11月7日の花:マリーゴールド=嫉妬
庵京/99




みづきの発熱は、庵の部屋に転がり込んだ翌日の夜には収まりつつあった。
みづきは寝室へと移動されており、初日はタオルベッドだったのも今ではきちんとしたベビー布団と新しい肌着に身を包んで寝転がっている。(当然、全て庵の金で購入)

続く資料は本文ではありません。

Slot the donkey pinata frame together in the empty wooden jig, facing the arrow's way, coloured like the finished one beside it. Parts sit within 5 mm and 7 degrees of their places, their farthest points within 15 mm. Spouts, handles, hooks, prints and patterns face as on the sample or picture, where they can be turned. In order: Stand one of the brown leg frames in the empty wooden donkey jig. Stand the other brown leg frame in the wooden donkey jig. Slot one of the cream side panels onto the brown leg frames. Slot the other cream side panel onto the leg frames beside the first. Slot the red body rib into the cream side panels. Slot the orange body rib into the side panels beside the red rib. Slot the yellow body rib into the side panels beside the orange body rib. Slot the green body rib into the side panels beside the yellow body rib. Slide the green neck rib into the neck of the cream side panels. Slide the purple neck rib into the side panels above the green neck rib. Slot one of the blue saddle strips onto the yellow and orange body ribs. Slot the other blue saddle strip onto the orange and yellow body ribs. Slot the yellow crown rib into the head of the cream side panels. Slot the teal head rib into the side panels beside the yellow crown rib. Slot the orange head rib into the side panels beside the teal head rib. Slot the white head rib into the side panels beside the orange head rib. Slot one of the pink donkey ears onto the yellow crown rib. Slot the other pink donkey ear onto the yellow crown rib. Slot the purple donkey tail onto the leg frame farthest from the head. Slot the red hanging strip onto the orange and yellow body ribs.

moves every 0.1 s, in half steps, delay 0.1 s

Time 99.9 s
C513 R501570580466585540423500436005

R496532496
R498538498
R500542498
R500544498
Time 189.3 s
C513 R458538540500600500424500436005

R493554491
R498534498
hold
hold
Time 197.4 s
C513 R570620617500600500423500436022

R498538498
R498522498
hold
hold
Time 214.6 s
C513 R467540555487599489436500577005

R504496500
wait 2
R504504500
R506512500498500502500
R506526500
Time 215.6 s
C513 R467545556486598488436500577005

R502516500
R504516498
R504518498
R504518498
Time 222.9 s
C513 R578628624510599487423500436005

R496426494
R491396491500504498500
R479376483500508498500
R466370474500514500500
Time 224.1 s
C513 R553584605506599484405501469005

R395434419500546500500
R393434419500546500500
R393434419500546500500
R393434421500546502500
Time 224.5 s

ぬるま湯で薄めたイオン飲料を飲んでいるみづきのけろっとした表情に京にも漸く安堵の色が広がった。
「良かったなぁ、みづきぃ」
京がぷにぷにとみづきの頬を突付くがみづきは飲むのに夢中でそれ所ではない。
が、無視されようが嬉しい事に変わりはない京はへらへらしながらその姿を眺めている。
「京」
すっと後ろから腕が廻され、引き寄せられるままに京は倒れ込む。
「ん?」
とすっと庵の胸元に倒れ込んだ京が顔を上げると、庵の顔が近付いて来てその眼を閉じる。
「んー……なんだよ…」
僅かに唇を放して問うと、庵は無言でその唇を再び貪った。
「…っからなに不貞腐れてんだよオマエは」
「…貴様が」
「あ!!」
ぐいっと庵を押し退け京が叫んだ。
「おい見ろよ庵!」
「……」
驚きの声を上げる京とは裏腹に庵は明後日の方向を見て溜息を落とす。
何はともあれ京の視線の先ではみづきがべたんと体を反転させてうつ伏せになり、手足をもぞもぞとさせながらその尻を持ち上げていく。
「立つ?!立つのか?!」
恐らく最早京の中から庵の事はすっぱり消えているだろう。夢中になって「よし!行けるぞ!」だのと騒いでいる。
まるで妻が子供に掛かり切りで構って貰えない旦那の様な哀愁を漂わせながらも庵は二人を心持ち遠目に見守っていた。
みづきが立ち上った瞬間は京による拍手喝采となり、次の瞬間バランスを崩して尻餅を搗いたみづきを「すげえ!」と連呼しながら抱き上げる。
「さっすが俺の遺伝子!よくやったぞみづきぃ!」
遺伝子も何も、それなりの時期が来れば赤子は立ち上るものだ。
「……」
それを眺めていた庵の脳裏にふとある疑問が浮かんだ。
大した事ではないのだが、京の頭の中に自分の存在を取り戻させる為に庵は口を開いた。
「京」
「へ?」
はしゃいでいた二人の声がぴたりと止まり視線がこちらに向けられる。
「何故「みづき」なのだ?」
京の事だから京太とか京介とか、下手をすれば二号だのポチだのとなり兼ねないだろうに。
「なっ……」
すると何故か京は一瞬にしてその頬を朱に染めた。
「京?」
庵の訝しむ声に京は何やら言葉の欠片の様な声を発している。
やがて。
「……「満月」って書いて「みづき」っつーんだよ」
消え入りそうな声で京が呟いた。
「……」
暫しまじまじと京を見ていた庵だったが、
「…そうか、それでみづきか」
そう微かに唇の端を持ち上げ、京の腕の中の幼児に腕を伸ばす。
くしゃりと幼児独特の柔らかな髪を撫でた。
それが、庵が始めてみづきに触れた瞬間だった。